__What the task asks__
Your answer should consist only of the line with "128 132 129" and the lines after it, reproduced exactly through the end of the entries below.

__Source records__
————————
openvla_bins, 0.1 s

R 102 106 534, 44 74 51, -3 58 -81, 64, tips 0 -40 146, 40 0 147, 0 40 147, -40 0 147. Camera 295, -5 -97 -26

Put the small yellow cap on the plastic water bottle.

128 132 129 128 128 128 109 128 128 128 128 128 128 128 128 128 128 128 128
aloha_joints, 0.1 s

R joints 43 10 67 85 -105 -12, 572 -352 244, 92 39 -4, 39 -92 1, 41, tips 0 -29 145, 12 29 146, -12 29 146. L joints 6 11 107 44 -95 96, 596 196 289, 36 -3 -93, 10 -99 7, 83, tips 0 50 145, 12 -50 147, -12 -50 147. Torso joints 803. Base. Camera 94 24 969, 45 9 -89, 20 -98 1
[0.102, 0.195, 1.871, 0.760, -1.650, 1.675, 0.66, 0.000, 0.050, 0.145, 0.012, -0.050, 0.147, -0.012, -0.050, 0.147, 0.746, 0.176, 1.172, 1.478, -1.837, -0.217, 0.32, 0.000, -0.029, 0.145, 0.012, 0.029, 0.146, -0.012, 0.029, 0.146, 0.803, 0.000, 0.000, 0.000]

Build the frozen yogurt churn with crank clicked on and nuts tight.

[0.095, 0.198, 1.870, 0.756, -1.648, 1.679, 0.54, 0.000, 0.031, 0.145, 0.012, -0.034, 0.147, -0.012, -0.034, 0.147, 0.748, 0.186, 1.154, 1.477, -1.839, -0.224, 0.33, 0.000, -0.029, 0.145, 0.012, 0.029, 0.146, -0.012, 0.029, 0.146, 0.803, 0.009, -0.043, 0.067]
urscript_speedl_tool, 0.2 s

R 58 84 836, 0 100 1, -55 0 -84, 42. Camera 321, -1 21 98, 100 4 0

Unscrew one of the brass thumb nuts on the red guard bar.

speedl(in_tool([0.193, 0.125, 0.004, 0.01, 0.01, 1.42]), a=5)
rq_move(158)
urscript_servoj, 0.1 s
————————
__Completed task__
128 132 129 128 128 128 109 128 128 128 128 128 128 128 128 128 128 128 128
aloha_joints, 0.1 s

R joints 43 10 67 85 -105 -12, 572 -352 244, 92 39 -4, 39 -92 1, 41, tips 0 -29 145, 12 29 146, -12 29 146. L joints 6 11 107 44 -95 96, 596 196 289, 36 -3 -93, 10 -99 7, 83, tips 0 50 145, 12 -50 147, -12 -50 147. Torso joints 803. Base. Camera 94 24 969, 45 9 -89, 20 -98 1
[0.102, 0.195, 1.871, 0.760, -1.650, 1.675, 0.66, 0.000, 0.050, 0.145, 0.012, -0.050, 0.147, -0.012, -0.050, 0.147, 0.746, 0.176, 1.172, 1.478, -1.837, -0.217, 0.32, 0.000, -0.029, 0.145, 0.012, 0.029, 0.146, -0.012, 0.029, 0.146, 0.803, 0.000, 0.000, 0.000]

Build the frozen yogurt churn with crank clicked on and nuts tight.

[0.095, 0.198, 1.870, 0.756, -1.648, 1.679, 0.54, 0.000, 0.031, 0.145, 0.012, -0.034, 0.147, -0.012, -0.034, 0.147, 0.748, 0.186, 1.154, 1.477, -1.839, -0.224, 0.33, 0.000, -0.029, 0.145, 0.012, 0.029, 0.146, -0.012, 0.029, 0.146, 0.803, 0.009, -0.043, 0.067]
urscript_speedl_tool, 0.2 s

R 58 84 836, 0 100 1, -55 0 -84, 42. Camera 321, -1 21 98, 100 4 0

Unscrew one of the brass thumb nuts on the red guard bar.

speedl(in_tool([0.193, 0.125, 0.004, 0.01, 0.01, 1.42]), a=5)
rq_move(158)
urscript_servoj, 0.1 s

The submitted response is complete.